— Родственники?
— Просто знакомые.
Сосед с интересом посмотрел на него.
— К знакомым не больно-то пускают. Нахлопотались?
— Было дело.
— Если всех ко всем пускать, кто кого ни позовет, это что же будет?
Александр пожал плечами.
— Добрососедство будет, — не дождавшись ответа, сказал сосед. — Доброжелательство будет, о котором у нас так много говорят. Недоверие всегда рождается незнанием, не так ли?
— Похоже, что так.
— А у нас не больно-то поощряется, чтобы люди общались на личностном уровне.
— Кому надо, наверное, общаются, — осторожно сказал Александр. Теперь его пугал этот человек. Кто знает, чего он хочет? Может, нарочно выспрашивает, чтобы потом поймать за язык. Сколько дома предупреждали, особенно жена: «Не болтай лишнего, заграница она и есть заграница, там в два счета заговорят, а потом спровоцируют». — «Кому я нужен!» — отмахивался он. А жена все свое: «Ты такой неосторожный, такой доверчивый…»
Он откачнулся от окна, потянулся.
— Теперь самое время поспать.
Подумал: «Ну его к дьяволу, этого соседа».
Постучал в дверь купе и вошел, не дожидаясь, когда откроют изнутри. Соседка — толстая яркая женщина — сидела на своей нижней полке и плакала. Ее в Бресте особенно трясли таможенники, заставляли выворачивать чемоданы, и теперь столик, и пол, и вся ее полка были завалены вещами. Ехала она к каким-то своим родственникам в Париж. Вчера в Москве, когда садились в поезд, провожавшие ее здоровенные ребята натаскали в купе коробок, свертков, чемоданов, вызвав в душе Александра глухое раздражение: и так купе тесное, а теперь и вовсе не повернешься. И он, не без злорадства перешагнув через нагромождения вещей, забрался на свою верхнюю полку с твердым намерением уснуть и не видеть ничего этого.
Вагон кидало на стрелках, и Александр побаивался, как бы не свалиться. Просунул правую руку в широкую щель между полкой и стеной и так, держась, постарался заснуть. Но не спалось. Удивление, что он таки выхлопотал эту поездку за границу, не проходило, и мысли все возвращались к тому первому дню, с которого, собственно, все и началось.

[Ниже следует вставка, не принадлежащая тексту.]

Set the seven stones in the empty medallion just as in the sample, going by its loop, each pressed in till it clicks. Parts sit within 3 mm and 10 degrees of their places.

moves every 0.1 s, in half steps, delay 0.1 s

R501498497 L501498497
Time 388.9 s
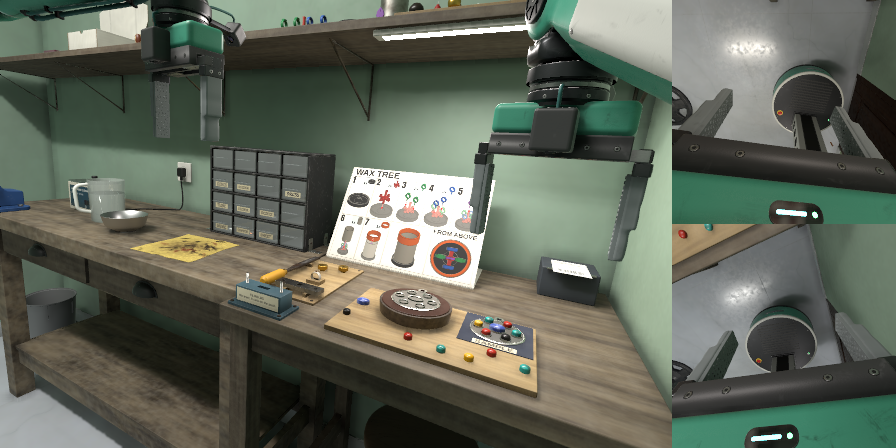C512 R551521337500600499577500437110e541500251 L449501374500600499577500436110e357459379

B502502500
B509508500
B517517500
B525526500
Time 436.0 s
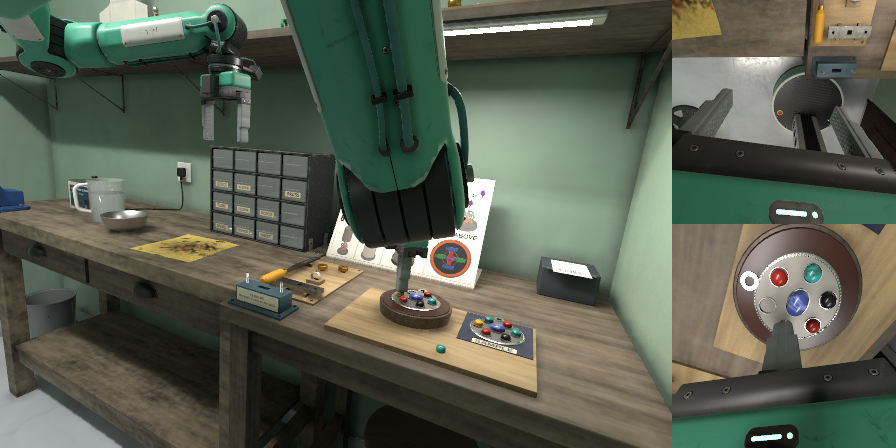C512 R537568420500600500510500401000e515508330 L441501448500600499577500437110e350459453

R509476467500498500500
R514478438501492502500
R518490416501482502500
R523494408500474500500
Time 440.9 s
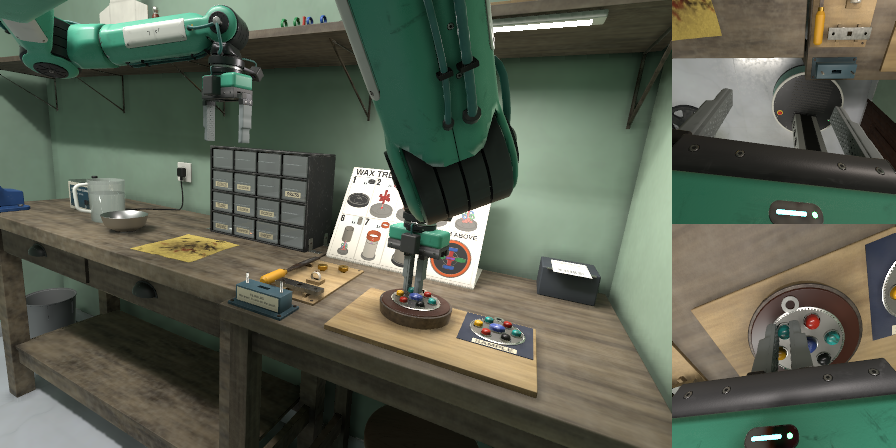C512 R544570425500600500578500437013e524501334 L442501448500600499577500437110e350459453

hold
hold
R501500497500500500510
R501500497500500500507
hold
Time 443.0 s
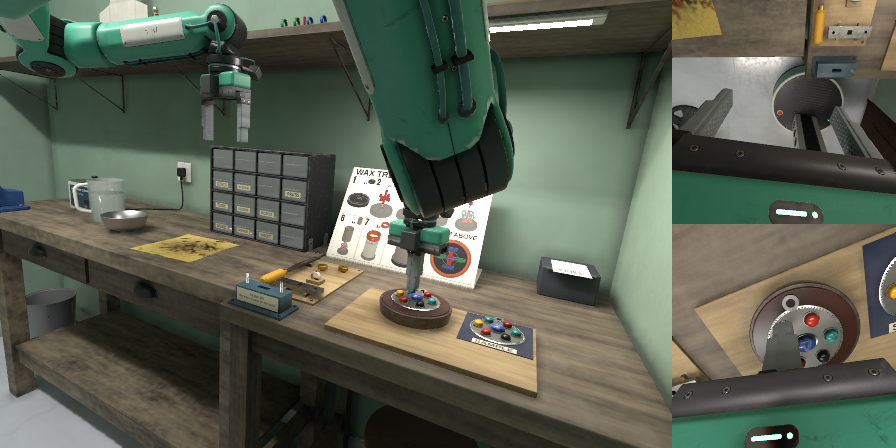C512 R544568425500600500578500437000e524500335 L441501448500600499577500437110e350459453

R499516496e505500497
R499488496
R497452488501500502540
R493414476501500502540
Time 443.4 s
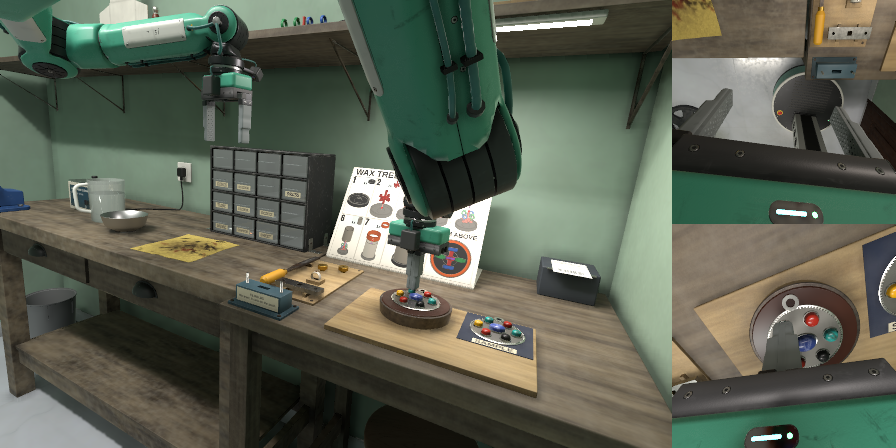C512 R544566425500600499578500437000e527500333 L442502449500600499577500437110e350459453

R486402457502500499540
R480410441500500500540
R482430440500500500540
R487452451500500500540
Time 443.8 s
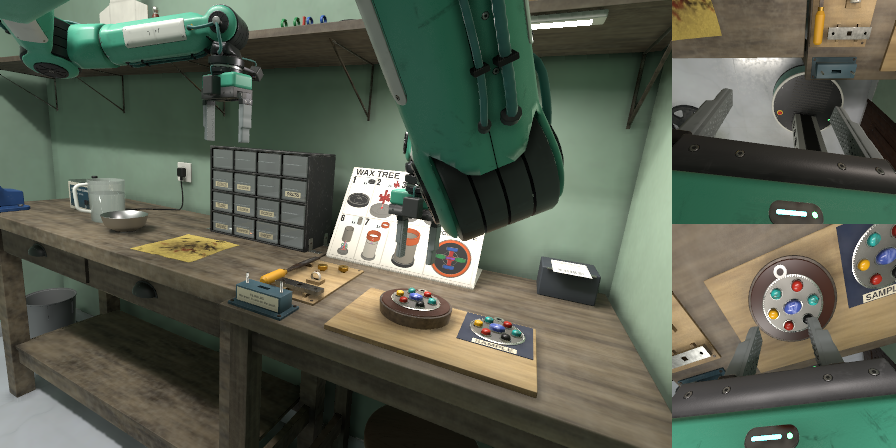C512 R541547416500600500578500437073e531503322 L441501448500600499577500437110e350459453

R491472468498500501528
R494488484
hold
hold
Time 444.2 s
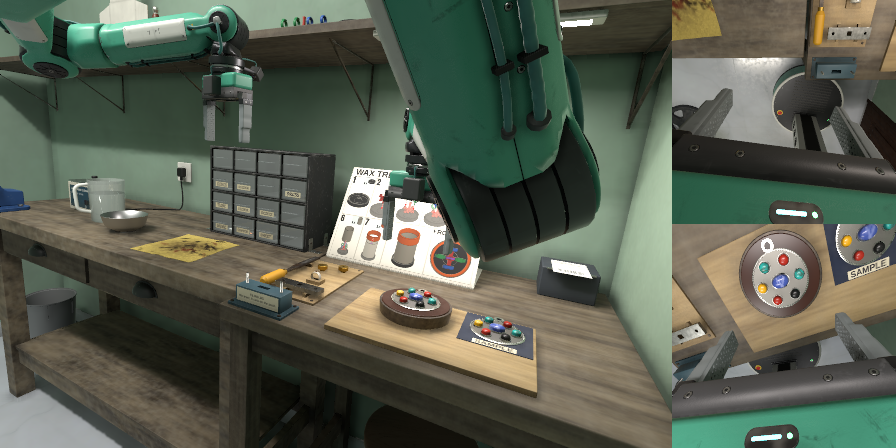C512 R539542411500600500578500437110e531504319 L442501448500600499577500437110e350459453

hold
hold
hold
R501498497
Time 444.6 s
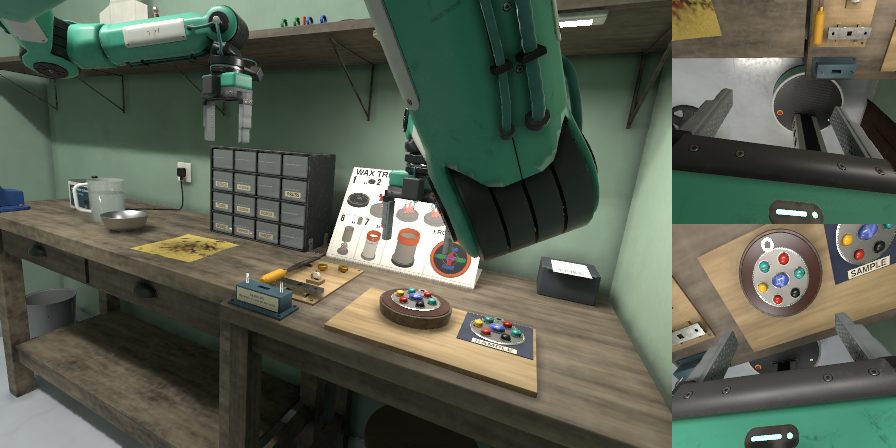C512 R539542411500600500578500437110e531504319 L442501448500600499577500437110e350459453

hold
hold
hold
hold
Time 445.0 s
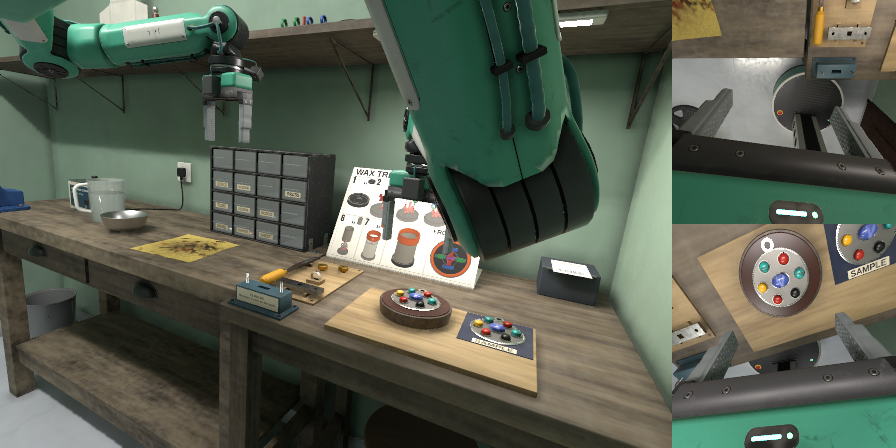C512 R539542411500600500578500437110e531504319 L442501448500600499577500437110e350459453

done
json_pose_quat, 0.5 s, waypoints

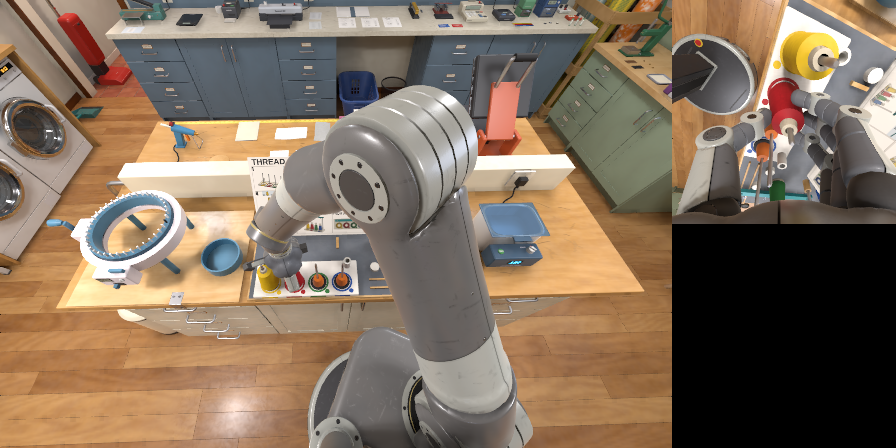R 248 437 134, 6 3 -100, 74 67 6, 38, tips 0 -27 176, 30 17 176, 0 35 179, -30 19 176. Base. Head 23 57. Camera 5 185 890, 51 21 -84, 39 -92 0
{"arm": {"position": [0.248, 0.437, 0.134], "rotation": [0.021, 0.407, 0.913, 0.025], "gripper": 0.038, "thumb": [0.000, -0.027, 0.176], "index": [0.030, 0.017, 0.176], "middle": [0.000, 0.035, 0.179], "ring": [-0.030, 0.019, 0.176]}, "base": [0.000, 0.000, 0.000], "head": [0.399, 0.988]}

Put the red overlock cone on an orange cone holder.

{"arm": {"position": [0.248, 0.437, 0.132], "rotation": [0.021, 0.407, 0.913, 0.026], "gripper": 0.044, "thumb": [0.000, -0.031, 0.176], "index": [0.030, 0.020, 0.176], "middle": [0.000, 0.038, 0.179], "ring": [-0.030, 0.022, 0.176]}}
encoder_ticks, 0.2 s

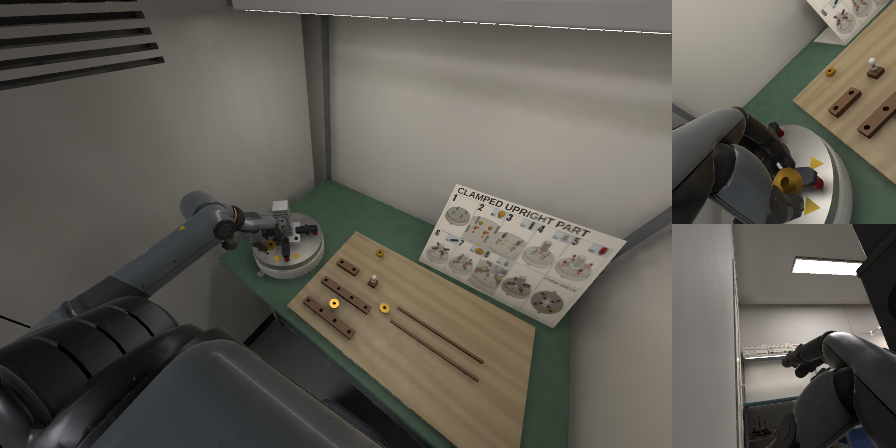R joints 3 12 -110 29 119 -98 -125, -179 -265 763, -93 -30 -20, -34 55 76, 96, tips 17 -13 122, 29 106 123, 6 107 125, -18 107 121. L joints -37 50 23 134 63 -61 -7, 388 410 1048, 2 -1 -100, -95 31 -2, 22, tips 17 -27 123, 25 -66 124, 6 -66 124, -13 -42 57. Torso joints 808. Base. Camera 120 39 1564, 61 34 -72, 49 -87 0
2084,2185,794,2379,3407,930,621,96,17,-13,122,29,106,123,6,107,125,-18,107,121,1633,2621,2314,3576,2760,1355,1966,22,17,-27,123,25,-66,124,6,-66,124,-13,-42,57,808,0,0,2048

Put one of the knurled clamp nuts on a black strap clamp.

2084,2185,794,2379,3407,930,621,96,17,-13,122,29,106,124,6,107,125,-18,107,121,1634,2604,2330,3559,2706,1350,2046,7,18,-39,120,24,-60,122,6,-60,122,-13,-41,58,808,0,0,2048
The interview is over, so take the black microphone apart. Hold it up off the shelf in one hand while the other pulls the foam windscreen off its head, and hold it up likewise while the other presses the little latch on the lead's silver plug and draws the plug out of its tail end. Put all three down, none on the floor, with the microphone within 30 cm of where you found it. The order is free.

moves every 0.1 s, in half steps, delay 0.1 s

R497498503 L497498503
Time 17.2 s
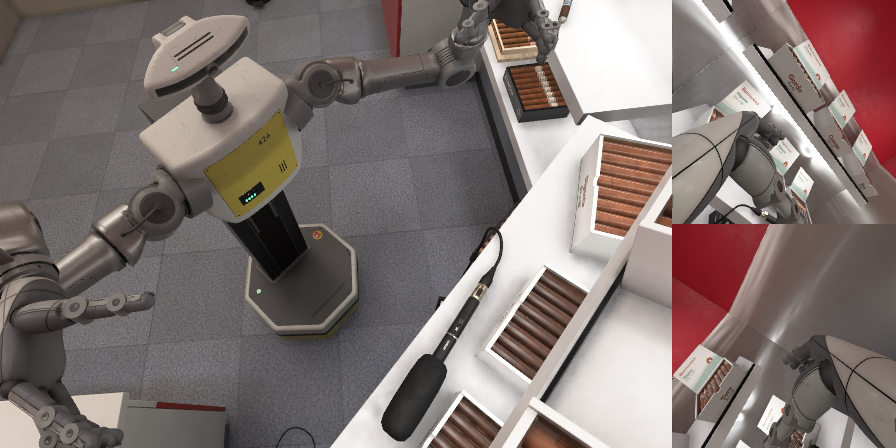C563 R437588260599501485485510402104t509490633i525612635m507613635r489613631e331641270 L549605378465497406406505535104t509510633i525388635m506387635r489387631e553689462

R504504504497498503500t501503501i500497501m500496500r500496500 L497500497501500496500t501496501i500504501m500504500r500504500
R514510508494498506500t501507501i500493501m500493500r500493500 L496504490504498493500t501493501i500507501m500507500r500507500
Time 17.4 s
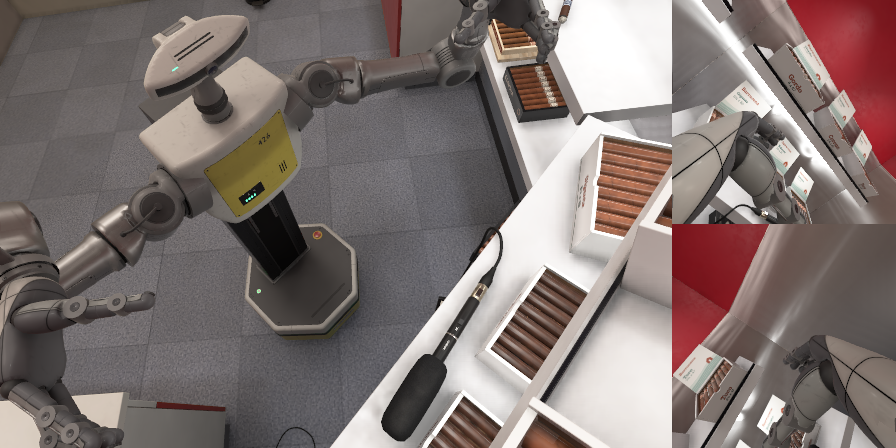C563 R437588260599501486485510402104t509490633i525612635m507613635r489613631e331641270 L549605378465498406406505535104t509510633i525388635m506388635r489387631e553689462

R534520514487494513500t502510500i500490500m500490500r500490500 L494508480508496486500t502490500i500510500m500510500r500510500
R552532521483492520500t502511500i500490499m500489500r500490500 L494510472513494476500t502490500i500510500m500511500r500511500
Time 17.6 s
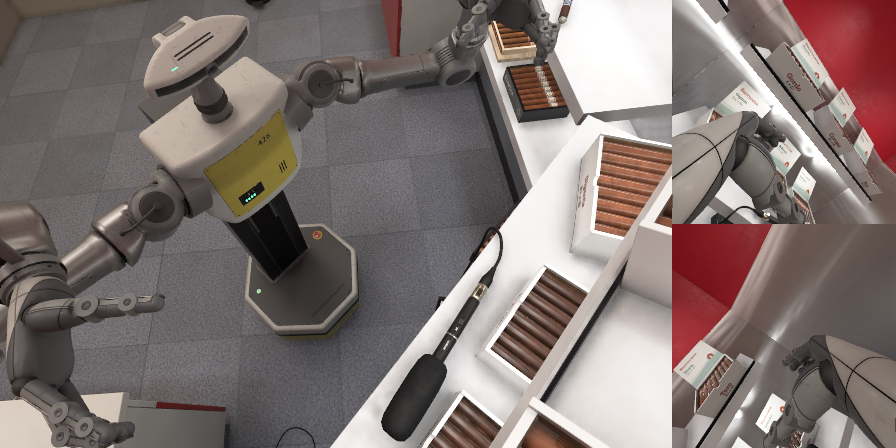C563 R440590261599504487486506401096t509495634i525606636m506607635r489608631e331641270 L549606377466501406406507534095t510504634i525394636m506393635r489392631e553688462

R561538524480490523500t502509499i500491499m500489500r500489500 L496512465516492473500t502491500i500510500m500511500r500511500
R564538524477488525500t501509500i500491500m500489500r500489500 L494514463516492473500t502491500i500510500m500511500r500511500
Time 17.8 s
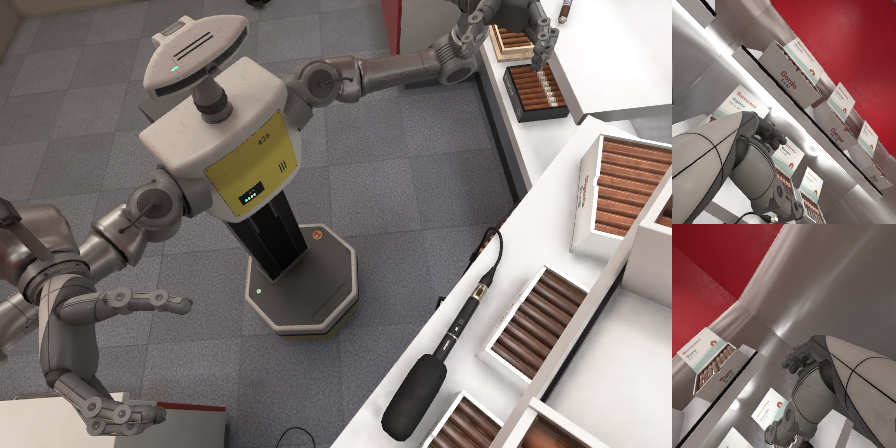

День был тогда жаркий, и он, помнится, достал из холодильника трехлитровую банку с квасом, налил себе большую керамическую кружку.
— Осторожней, — сказала жена, — горло заболит.
Но он так хотел пить, что глотнул сразу много и закашлялся.
— Я так и знала! — воскликнула жена таким тоном, словно был он мальчишкой, которого учить да учить. Самоуверенность его Татьяны не знала предела и всегда раздражала.
И тут зазвонил телефон.
Теперь он точно знал: с этого телефонного звонка все и началось. Не будь его, не было бы, пожалуй, и цепи событий, которые привели его в этот вагон, в этот поезд, бегущий через заснеженную Польшу на запад.